De voorzitter heeft het verzoek ter zitting behandeld op 28 januari 2010, waar [verzoekers], vertegenwoordigd door mr. drs. R.T.M. Lagerweij, en het college, vertegenwoordigd door J.W. Trof, werkzaam bij de gemeente, zijn verschenen. Verder is daar vergunninghoudster, vertegenwoordigd door mr. I.F.M. Kwint, als partij gehoord.
2.1. Het oordeel van de voorzitter heeft een voorlopig karakter en is niet bindend in de bodemprocedure.
2.2. Ter zitting hebben [verzoekers] gesteld dat het verzoek geen betrekking heeft op de door hen gestelde geuroverlast vanwege de opslag van vaste mest.
2.3. [verzoekers] voeren aan dat het college op basis van de aanvraag over onvoldoende informatie beschikte om de milieugevolgen vanwege de inrichting op juiste wijze te beoordelen. Hiertoe stellen zij dat uit de aanvraag niet blijkt waar de in- en uitrit van de inrichting zich bevindt en waarvoor de ruimte die op de bij de aanvraag behorende tekening (hierna: de tekening) als 'onbenoemde ruimte' staat vermeld, zal worden gebruikt.
2.3.1. Uit de tekening blijkt duidelijk dat zich aan beide zijden van de inrichting een oprit bevindt.
2.3.2. Het college is er bij de beoordeling van de milieugevolgen van uitgegaan dat de 'onbenoemde ruimte' voor het stallen en berijden van paarden zal worden gebruikt.
Gelet hierop vormt de omstandigheid dat de ruimte onbenoemd is, bij afweging van de betrokken belangen geen aanleiding een voorlopige voorziening te treffen.
2.4. Voorts voeren [verzoekers] aan dat uit het bestreden besluit niet duidelijk blijkt hoeveel paarden in de inrichting worden gehouden. Hiertoe stellen zij dat een discrepantie bestaat tussen het aantal te houden paarden dat volgt uit de tekening en het bij het bestreden besluit vergunde aantal paarden.
2.4.1. Uit het stelsel van de Wet milieubeheer volgt dat het bevoegde gezag dient te beslissen op de aanvraag zoals die is ingediend. Uit de aanvraag volgt dat 100 volwassen paarden en 60 paarden tot 3 jaar, in totaal 160 paarden, worden aangevraagd. Het college is dan ook terecht uitgegaan van 160 paarden.

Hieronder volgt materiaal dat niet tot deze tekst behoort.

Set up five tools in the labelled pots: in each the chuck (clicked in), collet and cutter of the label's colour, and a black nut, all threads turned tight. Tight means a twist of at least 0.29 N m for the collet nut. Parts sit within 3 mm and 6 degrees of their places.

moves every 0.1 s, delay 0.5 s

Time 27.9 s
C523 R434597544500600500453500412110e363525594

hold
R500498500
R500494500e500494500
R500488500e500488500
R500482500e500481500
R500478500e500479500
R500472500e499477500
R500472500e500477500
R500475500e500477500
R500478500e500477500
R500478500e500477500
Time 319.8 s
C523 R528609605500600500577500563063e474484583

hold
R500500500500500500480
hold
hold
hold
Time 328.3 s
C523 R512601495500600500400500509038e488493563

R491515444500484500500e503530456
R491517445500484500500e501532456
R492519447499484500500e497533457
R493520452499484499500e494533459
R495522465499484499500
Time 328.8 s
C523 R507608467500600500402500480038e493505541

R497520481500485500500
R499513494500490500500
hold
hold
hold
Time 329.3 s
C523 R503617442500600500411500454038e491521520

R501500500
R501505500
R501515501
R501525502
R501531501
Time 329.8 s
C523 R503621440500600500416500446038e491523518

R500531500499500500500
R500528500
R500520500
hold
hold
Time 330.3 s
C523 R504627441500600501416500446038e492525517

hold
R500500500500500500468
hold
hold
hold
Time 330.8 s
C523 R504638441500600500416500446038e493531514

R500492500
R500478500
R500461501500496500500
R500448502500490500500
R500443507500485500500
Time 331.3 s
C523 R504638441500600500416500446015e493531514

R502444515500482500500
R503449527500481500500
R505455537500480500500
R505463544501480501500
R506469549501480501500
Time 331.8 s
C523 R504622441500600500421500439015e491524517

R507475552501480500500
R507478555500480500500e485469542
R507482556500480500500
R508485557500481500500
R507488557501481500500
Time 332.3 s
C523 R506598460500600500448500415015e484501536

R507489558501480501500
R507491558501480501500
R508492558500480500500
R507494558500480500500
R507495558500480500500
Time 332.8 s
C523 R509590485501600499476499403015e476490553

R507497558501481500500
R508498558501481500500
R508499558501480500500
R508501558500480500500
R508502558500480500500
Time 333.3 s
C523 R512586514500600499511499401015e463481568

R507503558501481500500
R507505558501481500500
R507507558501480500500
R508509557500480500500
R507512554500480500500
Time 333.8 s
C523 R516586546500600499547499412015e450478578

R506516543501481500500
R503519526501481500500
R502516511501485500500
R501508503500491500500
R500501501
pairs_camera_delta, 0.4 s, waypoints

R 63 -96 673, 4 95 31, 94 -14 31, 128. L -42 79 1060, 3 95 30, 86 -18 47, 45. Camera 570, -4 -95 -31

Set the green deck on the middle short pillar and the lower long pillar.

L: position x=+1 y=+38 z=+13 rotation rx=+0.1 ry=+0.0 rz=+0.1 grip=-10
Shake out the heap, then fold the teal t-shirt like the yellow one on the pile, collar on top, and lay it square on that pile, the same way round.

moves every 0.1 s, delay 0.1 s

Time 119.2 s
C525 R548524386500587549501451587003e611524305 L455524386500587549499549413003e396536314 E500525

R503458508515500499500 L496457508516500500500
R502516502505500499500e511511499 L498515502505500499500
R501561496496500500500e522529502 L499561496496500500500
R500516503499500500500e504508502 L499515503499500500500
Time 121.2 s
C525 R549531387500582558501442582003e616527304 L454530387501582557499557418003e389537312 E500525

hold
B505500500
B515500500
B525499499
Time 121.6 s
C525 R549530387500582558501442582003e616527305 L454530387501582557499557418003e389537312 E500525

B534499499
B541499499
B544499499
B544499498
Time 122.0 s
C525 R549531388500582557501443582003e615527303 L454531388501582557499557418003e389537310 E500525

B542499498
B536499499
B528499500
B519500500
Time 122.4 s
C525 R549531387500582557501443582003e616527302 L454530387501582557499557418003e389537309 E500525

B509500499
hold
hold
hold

2.5. [verzoekers] betogen dat het college voor de inrichting ten onrechte een revisievergunning als bedoeld in artikel 8.4, eerste lid, van de Wet milieubeheer in plaats van een oprichtingsvergunning heeft verleend omdat de aanvraag ziet op een wezenlijk andere inrichting. In dit verband stellen zij dat bij besluit van 5 juli 2001 vergunning is verleend voor een melkrundvee- en paardenhouderij, terwijl het zwaartepunt van de aangevraagde activiteiten is verschoven naar het opfokken van paarden.
2.5.1. Uit artikel 8.4, derde lid, van de Wet milieubeheer, noch uit de systematiek van de Wet milieubeheer vloeit voort dat voor activiteiten van geheel andere aard dan die waarop de onderliggende vergunning betrekking heeft, geen revisievergunning kan worden verleend. Het verlenen van een revisievergunning is mogelijk, ook al zijn de milieugevolgen van andere aard of intensiteit dan de milieugevolgen die op grond van een onderliggende vergunning waren toegestaan.
Voor het treffen van een voorlopige voorziening bestaat dan ook in zoverre geen aanleiding.
2.6. [verzoekers] voeren aan dat het college de vergunning wegens onaanvaardbare geurhinder had moeten weigeren. In dit verband stellen zij dat niet aan de ingevolge artikel 4, eerste lid, aanhef en onder b, van de Wet geurhinder en veehouderij (hierna: de Wet geurhinder) vereiste afstand van 50 meter wordt voldaan, omdat de in de inrichting aanwezige paardenstallen en de rijbak op 30 meter afstand van hun woning zijn gelegen.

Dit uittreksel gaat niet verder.